As Dr Caroline West, Bumble’s sex and relationships expert, explains: ‘Being involved in social causes often indicates a person’s values, allowing potential matches to identify common interests, gauge compatibility, and foster a deeper connection beyond surface-level attraction.

‘In addition, being engaged with social causes demonstrates a person’s empathy and compassion, which when coupled with investment (whether time, money, or other resources), indicates a commitment to making the world a better place.

‘People actively involved in social causes are also reported to be likely to have higher emotional intelligence, which is important given that people are seeking kindness and empathy in a partner.’

But when people don’t agree, that can sometimes cause conflict, as seen in the field of family law. Attorney Benson Varghese explains that political differences are increasingly divisive – and can even end in divorce.

‘As a divorce lawyer and the founder of my law firm, I’ve seen firsthand how politics can negatively impact personal relationships. I deal with all kinds of divorce cases, from couples with a lot of money and assets to fights over child custody. I’ve witnessed how clashing political views can really strain a marriage and even lead to its end,’ Benson tells Metro.co.uk.

‘We’ve had cases where a couple’s political beliefs directly or indirectly led them to divorce. In states like North Carolina, where I practice, couples can get divorced by simply saying they can’t get along anymore without assigning blame to one side,’ he adds.

Benson has also noticed some regional patterns; he believes that in the US, divorce rates tend to be higher in conservative ‘red’ states compared to more liberal ‘blue’ states.

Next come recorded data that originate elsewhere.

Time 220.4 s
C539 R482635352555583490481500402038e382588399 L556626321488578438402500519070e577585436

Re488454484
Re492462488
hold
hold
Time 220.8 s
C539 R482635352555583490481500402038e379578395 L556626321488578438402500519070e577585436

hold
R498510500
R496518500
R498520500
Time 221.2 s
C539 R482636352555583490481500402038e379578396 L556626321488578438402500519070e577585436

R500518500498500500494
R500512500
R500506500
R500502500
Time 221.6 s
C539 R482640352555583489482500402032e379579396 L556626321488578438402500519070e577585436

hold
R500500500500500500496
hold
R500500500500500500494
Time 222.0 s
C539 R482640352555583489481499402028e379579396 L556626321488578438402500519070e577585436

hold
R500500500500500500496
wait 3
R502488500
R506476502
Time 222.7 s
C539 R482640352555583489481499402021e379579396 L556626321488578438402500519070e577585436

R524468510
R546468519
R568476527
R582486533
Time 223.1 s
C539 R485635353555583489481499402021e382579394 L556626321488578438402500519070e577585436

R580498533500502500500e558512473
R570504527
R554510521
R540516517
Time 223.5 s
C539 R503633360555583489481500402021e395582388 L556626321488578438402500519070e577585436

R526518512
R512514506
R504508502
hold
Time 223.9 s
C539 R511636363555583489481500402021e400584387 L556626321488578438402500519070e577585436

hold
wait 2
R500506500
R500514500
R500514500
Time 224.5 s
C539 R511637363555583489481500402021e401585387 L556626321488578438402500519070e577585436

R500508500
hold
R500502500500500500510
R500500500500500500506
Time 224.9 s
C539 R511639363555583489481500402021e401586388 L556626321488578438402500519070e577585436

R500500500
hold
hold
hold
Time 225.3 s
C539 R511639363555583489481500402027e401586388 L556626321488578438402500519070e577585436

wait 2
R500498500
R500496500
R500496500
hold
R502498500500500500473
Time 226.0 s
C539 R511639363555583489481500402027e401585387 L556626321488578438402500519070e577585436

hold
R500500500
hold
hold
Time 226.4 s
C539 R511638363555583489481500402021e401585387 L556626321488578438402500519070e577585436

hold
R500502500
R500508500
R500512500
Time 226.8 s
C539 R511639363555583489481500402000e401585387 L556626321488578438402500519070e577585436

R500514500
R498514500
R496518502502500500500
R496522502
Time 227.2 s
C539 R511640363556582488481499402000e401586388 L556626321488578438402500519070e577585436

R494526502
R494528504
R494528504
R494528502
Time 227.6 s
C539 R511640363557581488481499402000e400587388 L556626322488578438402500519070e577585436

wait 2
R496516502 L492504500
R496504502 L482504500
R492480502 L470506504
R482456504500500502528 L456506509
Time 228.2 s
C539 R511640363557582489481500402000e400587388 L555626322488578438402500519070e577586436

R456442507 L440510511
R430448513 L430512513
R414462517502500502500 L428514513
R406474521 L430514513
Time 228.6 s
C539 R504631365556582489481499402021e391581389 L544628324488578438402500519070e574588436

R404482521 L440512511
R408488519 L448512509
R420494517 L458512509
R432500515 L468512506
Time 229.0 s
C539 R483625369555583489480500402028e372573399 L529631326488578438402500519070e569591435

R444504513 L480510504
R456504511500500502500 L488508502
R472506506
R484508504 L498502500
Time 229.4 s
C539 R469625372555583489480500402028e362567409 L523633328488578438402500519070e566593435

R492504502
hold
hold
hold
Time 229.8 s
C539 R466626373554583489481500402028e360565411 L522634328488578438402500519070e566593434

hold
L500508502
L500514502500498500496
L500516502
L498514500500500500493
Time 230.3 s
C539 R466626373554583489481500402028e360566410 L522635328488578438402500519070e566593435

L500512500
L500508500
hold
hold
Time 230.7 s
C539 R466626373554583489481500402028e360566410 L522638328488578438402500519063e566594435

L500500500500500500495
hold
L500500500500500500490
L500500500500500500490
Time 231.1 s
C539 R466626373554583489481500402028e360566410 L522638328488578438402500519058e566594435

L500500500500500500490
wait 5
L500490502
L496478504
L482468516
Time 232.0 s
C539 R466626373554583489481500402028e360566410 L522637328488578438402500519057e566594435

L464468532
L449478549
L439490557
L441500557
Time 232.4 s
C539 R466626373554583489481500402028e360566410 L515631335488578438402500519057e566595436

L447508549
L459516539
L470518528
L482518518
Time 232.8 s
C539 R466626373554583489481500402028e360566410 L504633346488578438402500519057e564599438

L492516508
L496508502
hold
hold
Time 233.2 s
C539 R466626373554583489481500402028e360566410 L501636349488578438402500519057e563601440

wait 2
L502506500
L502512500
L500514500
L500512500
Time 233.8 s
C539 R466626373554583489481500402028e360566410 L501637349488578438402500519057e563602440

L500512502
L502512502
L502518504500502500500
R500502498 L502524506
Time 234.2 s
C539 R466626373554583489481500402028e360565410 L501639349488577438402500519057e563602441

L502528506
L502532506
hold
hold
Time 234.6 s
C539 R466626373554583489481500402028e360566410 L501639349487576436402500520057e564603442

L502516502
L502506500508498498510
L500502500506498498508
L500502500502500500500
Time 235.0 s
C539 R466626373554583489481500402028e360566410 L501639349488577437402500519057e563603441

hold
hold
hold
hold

‘Politics is intertwined with relationships more than ever these days,’ he concludes.

In terms of her relationship history, Louisa has dated people who have been politically disengaged before, as well as people who belonged in a ‘different political camp’ to her.

‘Ironically, I found that more conflicts arose with my partner who didn’t take an active interest in politics,’ Louisa, who describes herself as left-wing, notes.

‘To me, some of the most interesting conversations are borne out of disagreement; I might hold a different view from you on a certain topic, but hearing your perspective may help me to gain some nuance on the issue, and vice versa.

‘Having the right to vote and the opportunity to participate in the democratic process is such a privilege, and not exercising that right is a dealbreaker for me,’ she concludes.